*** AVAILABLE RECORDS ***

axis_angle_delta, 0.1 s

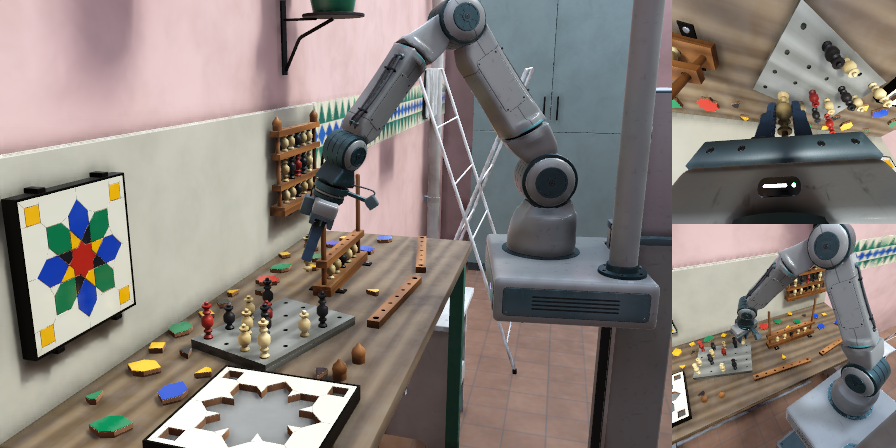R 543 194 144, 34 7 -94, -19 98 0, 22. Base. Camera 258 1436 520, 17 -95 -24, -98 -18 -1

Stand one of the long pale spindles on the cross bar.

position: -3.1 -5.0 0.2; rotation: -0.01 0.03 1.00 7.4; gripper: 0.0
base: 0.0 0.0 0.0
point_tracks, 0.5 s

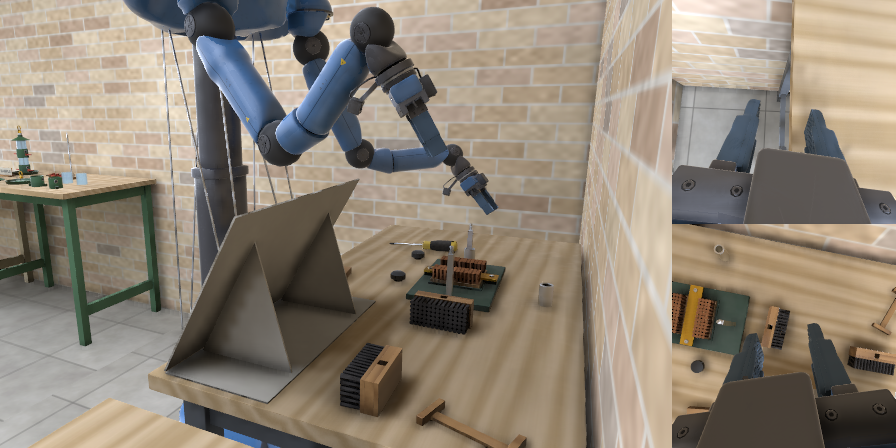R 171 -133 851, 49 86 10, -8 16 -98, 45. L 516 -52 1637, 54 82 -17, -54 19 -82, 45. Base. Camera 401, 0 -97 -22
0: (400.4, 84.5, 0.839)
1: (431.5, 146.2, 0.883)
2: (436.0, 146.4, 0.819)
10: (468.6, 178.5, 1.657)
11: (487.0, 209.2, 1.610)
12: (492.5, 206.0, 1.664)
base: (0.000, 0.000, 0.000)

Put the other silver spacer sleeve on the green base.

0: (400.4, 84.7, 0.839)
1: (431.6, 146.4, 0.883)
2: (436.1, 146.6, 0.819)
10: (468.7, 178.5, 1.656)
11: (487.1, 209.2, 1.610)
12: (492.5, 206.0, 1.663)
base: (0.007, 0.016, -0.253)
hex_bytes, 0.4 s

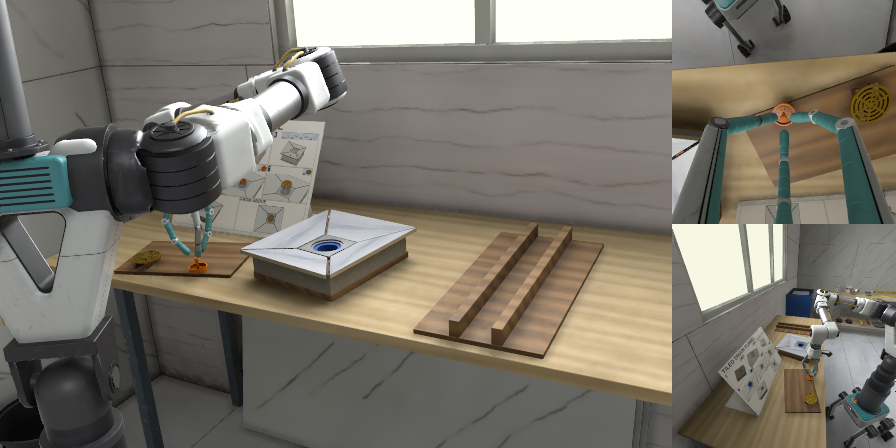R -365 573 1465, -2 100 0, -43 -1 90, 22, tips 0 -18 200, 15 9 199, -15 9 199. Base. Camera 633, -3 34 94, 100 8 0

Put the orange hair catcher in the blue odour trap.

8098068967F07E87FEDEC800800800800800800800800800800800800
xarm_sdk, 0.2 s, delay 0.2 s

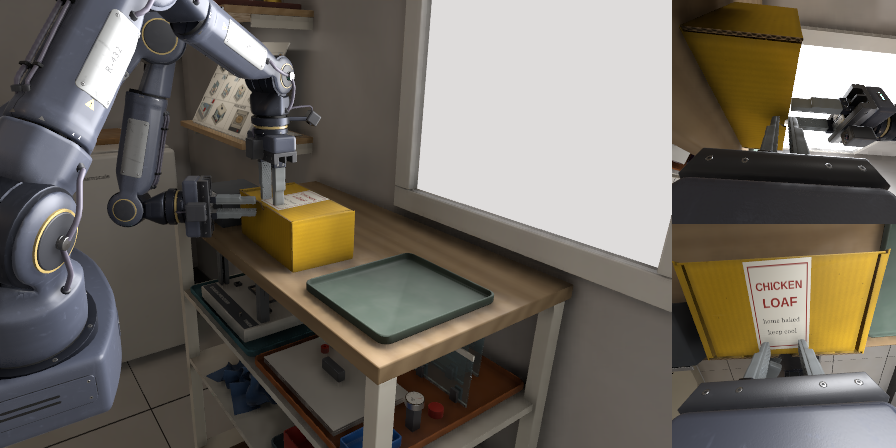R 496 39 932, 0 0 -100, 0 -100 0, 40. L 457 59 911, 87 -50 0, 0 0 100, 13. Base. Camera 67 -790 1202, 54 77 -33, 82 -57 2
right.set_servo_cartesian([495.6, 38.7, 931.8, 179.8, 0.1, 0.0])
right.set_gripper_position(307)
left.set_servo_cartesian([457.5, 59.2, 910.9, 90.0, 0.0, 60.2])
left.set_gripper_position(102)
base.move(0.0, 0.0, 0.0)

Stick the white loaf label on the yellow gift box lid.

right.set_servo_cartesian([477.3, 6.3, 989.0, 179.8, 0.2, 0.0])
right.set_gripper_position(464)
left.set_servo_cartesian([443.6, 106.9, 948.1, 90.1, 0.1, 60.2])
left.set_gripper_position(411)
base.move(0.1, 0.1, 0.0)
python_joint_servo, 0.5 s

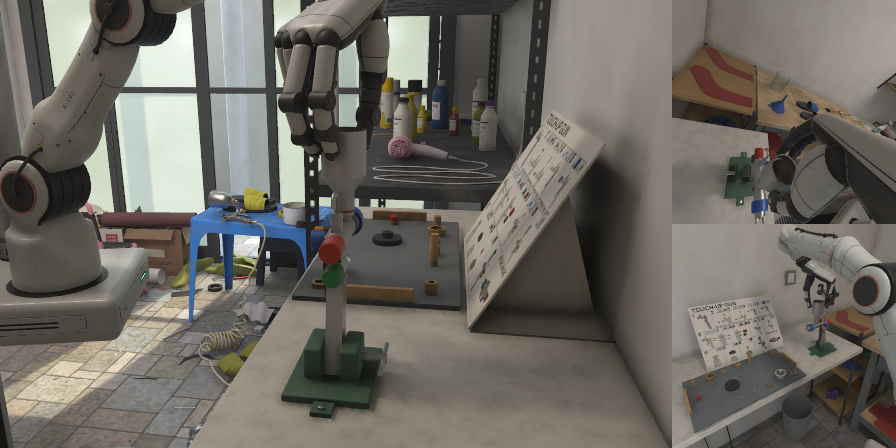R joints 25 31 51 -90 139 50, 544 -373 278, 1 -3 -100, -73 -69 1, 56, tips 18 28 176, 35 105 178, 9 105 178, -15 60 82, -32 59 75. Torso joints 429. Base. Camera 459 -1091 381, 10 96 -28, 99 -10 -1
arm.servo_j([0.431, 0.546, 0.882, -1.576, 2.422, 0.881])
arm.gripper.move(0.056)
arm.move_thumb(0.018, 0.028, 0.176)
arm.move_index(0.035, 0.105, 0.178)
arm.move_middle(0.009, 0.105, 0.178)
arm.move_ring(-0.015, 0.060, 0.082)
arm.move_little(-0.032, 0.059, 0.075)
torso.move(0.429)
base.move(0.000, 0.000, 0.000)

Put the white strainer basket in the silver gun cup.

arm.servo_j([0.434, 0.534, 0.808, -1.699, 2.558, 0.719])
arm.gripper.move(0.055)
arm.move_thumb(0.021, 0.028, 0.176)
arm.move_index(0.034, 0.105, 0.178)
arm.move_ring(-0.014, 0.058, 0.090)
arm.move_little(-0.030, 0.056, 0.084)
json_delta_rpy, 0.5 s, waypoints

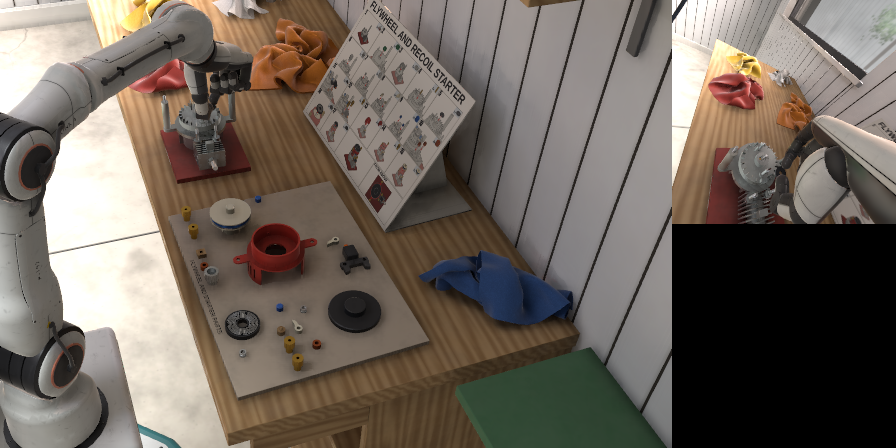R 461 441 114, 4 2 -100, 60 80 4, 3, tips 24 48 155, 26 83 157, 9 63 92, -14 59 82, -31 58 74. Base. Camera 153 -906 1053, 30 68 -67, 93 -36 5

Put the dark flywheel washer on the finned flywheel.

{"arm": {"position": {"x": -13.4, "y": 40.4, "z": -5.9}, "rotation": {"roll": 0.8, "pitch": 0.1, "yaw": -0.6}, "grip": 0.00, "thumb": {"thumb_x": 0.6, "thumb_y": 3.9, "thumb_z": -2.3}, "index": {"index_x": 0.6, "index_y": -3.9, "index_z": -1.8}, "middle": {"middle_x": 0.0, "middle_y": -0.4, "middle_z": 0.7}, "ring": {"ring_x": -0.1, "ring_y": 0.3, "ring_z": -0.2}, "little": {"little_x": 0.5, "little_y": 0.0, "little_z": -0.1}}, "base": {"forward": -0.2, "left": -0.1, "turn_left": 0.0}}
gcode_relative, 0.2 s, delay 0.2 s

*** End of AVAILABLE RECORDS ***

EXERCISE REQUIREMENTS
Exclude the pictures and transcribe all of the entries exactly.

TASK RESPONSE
axis_angle_delta, 0.1 s

R 543 194 144, 34 7 -94, -19 98 0, 22. Base. Camera 258 1436 520, 17 -95 -24, -98 -18 -1

Stand one of the long pale spindles on the cross bar.

position: -3.1 -5.0 0.2; rotation: -0.01 0.03 1.00 7.4; gripper: 0.0
base: 0.0 0.0 0.0
point_tracks, 0.5 s

R 171 -133 851, 49 86 10, -8 16 -98, 45. L 516 -52 1637, 54 82 -17, -54 19 -82, 45. Base. Camera 401, 0 -97 -22
0: (400.4, 84.5, 0.839)
1: (431.5, 146.2, 0.883)
2: (436.0, 146.4, 0.819)
10: (468.6, 178.5, 1.657)
11: (487.0, 209.2, 1.610)
12: (492.5, 206.0, 1.664)
base: (0.000, 0.000, 0.000)

Put the other silver spacer sleeve on the green base.

0: (400.4, 84.7, 0.839)
1: (431.6, 146.4, 0.883)
2: (436.1, 146.6, 0.819)
10: (468.7, 178.5, 1.656)
11: (487.1, 209.2, 1.610)
12: (492.5, 206.0, 1.663)
base: (0.007, 0.016, -0.253)
hex_bytes, 0.4 s

R -365 573 1465, -2 100 0, -43 -1 90, 22, tips 0 -18 200, 15 9 199, -15 9 199. Base. Camera 633, -3 34 94, 100 8 0

Put the orange hair catcher in the blue odour trap.

8098068967F07E87FEDEC800800800800800800800800800800800800
xarm_sdk, 0.2 s, delay 0.2 s

R 496 39 932, 0 0 -100, 0 -100 0, 40. L 457 59 911, 87 -50 0, 0 0 100, 13. Base. Camera 67 -790 1202, 54 77 -33, 82 -57 2
right.set_servo_cartesian([495.6, 38.7, 931.8, 179.8, 0.1, 0.0])
right.set_gripper_position(307)
left.set_servo_cartesian([457.5, 59.2, 910.9, 90.0, 0.0, 60.2])
left.set_gripper_position(102)
base.move(0.0, 0.0, 0.0)

Stick the white loaf label on the yellow gift box lid.

right.set_servo_cartesian([477.3, 6.3, 989.0, 179.8, 0.2, 0.0])
right.set_gripper_position(464)
left.set_servo_cartesian([443.6, 106.9, 948.1, 90.1, 0.1, 60.2])
left.set_gripper_position(411)
base.move(0.1, 0.1, 0.0)
python_joint_servo, 0.5 s

R joints 25 31 51 -90 139 50, 544 -373 278, 1 -3 -100, -73 -69 1, 56, tips 18 28 176, 35 105 178, 9 105 178, -15 60 82, -32 59 75. Torso joints 429. Base. Camera 459 -1091 381, 10 96 -28, 99 -10 -1
arm.servo_j([0.431, 0.546, 0.882, -1.576, 2.422, 0.881])
arm.gripper.move(0.056)
arm.move_thumb(0.018, 0.028, 0.176)
arm.move_index(0.035, 0.105, 0.178)
arm.move_middle(0.009, 0.105, 0.178)
arm.move_ring(-0.015, 0.060, 0.082)
arm.move_little(-0.032, 0.059, 0.075)
torso.move(0.429)
base.move(0.000, 0.000, 0.000)

Put the white strainer basket in the silver gun cup.

arm.servo_j([0.434, 0.534, 0.808, -1.699, 2.558, 0.719])
arm.gripper.move(0.055)
arm.move_thumb(0.021, 0.028, 0.176)
arm.move_index(0.034, 0.105, 0.178)
arm.move_ring(-0.014, 0.058, 0.090)
arm.move_little(-0.030, 0.056, 0.084)
json_delta_rpy, 0.5 s, waypoints

R 461 441 114, 4 2 -100, 60 80 4, 3, tips 24 48 155, 26 83 157, 9 63 92, -14 59 82, -31 58 74. Base. Camera 153 -906 1053, 30 68 -67, 93 -36 5

Put the dark flywheel washer on the finned flywheel.

{"arm": {"position": {"x": -13.4, "y": 40.4, "z": -5.9}, "rotation": {"roll": 0.8, "pitch": 0.1, "yaw": -0.6}, "grip": 0.00, "thumb": {"thumb_x": 0.6, "thumb_y": 3.9, "thumb_z": -2.3}, "index": {"index_x": 0.6, "index_y": -3.9, "index_z": -1.8}, "middle": {"middle_x": 0.0, "middle_y": -0.4, "middle_z": 0.7}, "ring": {"ring_x": -0.1, "ring_y": 0.3, "ring_z": -0.2}, "little": {"little_x": 0.5, "little_y": 0.0, "little_z": -0.1}}, "base": {"forward": -0.2, "left": -0.1, "turn_left": 0.0}}
gcode_relative, 0.2 s, delay 0.2 s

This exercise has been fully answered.